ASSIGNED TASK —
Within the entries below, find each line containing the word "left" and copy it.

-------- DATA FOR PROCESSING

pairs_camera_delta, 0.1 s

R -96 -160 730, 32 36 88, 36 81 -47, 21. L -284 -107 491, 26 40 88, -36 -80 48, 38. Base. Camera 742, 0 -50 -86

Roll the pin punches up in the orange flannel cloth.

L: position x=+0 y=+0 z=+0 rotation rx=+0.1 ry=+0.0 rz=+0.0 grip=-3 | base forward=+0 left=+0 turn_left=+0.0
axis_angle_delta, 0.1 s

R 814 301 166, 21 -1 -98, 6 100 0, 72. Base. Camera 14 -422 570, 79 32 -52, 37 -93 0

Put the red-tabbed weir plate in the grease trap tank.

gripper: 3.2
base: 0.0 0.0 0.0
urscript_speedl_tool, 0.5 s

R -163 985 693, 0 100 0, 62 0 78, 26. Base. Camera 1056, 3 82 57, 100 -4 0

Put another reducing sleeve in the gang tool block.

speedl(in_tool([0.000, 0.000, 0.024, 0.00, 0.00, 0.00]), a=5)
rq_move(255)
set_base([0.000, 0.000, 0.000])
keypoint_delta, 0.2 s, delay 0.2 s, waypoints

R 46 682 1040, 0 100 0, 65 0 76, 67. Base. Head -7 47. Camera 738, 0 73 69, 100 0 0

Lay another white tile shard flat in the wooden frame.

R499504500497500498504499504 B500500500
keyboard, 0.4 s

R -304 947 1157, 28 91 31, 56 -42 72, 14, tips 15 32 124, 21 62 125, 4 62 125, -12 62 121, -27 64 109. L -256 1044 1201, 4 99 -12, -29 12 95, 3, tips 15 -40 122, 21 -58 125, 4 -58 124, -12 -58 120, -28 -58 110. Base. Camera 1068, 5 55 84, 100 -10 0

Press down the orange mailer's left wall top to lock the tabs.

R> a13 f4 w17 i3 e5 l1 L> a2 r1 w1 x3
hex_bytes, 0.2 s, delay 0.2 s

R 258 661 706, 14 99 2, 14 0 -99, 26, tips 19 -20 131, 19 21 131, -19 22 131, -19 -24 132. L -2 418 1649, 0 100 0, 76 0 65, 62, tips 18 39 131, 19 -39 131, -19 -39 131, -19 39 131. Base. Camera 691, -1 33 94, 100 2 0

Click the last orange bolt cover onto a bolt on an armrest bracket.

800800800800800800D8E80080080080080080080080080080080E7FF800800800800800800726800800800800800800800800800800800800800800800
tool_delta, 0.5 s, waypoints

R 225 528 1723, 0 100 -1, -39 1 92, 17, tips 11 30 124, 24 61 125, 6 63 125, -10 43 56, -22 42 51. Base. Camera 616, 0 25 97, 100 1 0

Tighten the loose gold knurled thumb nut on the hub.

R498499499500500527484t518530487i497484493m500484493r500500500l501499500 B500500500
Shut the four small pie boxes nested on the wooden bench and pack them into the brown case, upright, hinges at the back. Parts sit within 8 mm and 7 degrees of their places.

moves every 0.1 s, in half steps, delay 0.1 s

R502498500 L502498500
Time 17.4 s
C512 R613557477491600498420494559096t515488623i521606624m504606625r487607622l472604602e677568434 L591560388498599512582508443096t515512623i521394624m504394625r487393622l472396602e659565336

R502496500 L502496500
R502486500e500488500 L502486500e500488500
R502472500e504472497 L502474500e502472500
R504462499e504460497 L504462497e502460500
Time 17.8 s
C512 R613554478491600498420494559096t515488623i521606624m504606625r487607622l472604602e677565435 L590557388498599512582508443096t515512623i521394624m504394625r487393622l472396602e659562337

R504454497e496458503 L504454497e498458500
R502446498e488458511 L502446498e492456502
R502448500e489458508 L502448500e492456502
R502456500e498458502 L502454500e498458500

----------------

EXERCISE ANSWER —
L: position x=+0 y=+0 z=+0 rotation rx=+0.1 ry=+0.0 rz=+0.0 grip=-3 | base forward=+0 left=+0 turn_left=+0.0
Press down the orange mailer's left wall top to lock the tabs.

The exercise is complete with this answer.